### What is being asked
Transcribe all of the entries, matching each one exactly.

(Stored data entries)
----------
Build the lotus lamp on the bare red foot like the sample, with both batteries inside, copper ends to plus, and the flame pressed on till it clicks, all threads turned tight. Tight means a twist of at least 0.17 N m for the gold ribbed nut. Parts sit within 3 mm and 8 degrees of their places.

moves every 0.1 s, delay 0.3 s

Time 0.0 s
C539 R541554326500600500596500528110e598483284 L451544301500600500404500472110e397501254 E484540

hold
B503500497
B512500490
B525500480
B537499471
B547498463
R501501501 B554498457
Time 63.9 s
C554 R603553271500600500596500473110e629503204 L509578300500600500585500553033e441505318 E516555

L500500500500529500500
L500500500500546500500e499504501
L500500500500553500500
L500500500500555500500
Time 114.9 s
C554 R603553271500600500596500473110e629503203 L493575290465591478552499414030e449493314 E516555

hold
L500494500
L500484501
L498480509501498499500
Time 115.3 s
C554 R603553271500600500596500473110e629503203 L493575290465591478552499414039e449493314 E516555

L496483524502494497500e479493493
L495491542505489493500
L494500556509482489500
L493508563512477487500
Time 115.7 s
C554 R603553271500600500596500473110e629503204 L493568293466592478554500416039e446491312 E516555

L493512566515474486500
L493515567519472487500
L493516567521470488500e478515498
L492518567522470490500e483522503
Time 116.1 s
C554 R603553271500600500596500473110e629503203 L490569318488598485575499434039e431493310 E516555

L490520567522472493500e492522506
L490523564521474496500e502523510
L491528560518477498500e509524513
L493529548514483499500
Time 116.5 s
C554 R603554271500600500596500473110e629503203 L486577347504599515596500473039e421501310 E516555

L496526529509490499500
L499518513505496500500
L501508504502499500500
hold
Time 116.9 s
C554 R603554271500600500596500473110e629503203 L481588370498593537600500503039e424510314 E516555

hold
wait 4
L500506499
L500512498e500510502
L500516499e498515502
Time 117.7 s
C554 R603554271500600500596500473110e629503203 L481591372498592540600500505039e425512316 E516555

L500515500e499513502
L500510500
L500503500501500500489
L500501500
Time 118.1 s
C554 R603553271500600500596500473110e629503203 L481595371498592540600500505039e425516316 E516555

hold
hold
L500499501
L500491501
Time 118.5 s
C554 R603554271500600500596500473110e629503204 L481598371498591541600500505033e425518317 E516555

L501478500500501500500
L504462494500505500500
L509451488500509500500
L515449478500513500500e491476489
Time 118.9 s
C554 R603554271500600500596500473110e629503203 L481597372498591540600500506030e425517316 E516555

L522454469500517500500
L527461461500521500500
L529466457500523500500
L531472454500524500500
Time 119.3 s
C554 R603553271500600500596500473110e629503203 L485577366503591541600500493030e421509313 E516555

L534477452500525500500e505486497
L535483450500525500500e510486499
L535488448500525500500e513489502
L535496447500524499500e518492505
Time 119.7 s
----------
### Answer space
Build the lotus lamp on the bare red foot like the sample, with both batteries inside, copper ends to plus, and the flame pressed on till it clicks, all threads turned tight. Tight means a twist of at least 0.17 N m for the gold ribbed nut. Parts sit within 3 mm and 8 degrees of their places.

moves every 0.1 s, delay 0.3 s

Time 0.0 s
C539 R541554326500600500596500528110e598483284 L451544301500600500404500472110e397501254 E484540

hold
B503500497
B512500490
B525500480
B537499471
B547498463
R501501501 B554498457
Time 63.9 s
C554 R603553271500600500596500473110e629503204 L509578300500600500585500553033e441505318 E516555

L500500500500529500500
L500500500500546500500e499504501
L500500500500553500500
L500500500500555500500
Time 114.9 s
C554 R603553271500600500596500473110e629503203 L493575290465591478552499414030e449493314 E516555

hold
L500494500
L500484501
L498480509501498499500
Time 115.3 s
C554 R603553271500600500596500473110e629503203 L493575290465591478552499414039e449493314 E516555

L496483524502494497500e479493493
L495491542505489493500
L494500556509482489500
L493508563512477487500
Time 115.7 s
C554 R603553271500600500596500473110e629503204 L493568293466592478554500416039e446491312 E516555

L493512566515474486500
L493515567519472487500
L493516567521470488500e478515498
L492518567522470490500e483522503
Time 116.1 s
C554 R603553271500600500596500473110e629503203 L490569318488598485575499434039e431493310 E516555

L490520567522472493500e492522506
L490523564521474496500e502523510
L491528560518477498500e509524513
L493529548514483499500
Time 116.5 s
C554 R603554271500600500596500473110e629503203 L486577347504599515596500473039e421501310 E516555

L496526529509490499500
L499518513505496500500
L501508504502499500500
hold
Time 116.9 s
C554 R603554271500600500596500473110e629503203 L481588370498593537600500503039e424510314 E516555

hold
wait 4
L500506499
L500512498e500510502
L500516499e498515502
Time 117.7 s
C554 R603554271500600500596500473110e629503203 L481591372498592540600500505039e425512316 E516555

L500515500e499513502
L500510500
L500503500501500500489
L500501500
Time 118.1 s
C554 R603553271500600500596500473110e629503203 L481595371498592540600500505039e425516316 E516555

hold
hold
L500499501
L500491501
Time 118.5 s
C554 R603554271500600500596500473110e629503204 L481598371498591541600500505033e425518317 E516555

L501478500500501500500
L504462494500505500500
L509451488500509500500
L515449478500513500500e491476489
Time 118.9 s
C554 R603554271500600500596500473110e629503203 L481597372498591540600500506030e425517316 E516555

L522454469500517500500
L527461461500521500500
L529466457500523500500
L531472454500524500500
Time 119.3 s
C554 R603553271500600500596500473110e629503203 L485577366503591541600500493030e421509313 E516555

L534477452500525500500e505486497
L535483450500525500500e510486499
L535488448500525500500e513489502
L535496447500524499500e518492505
Time 119.7 s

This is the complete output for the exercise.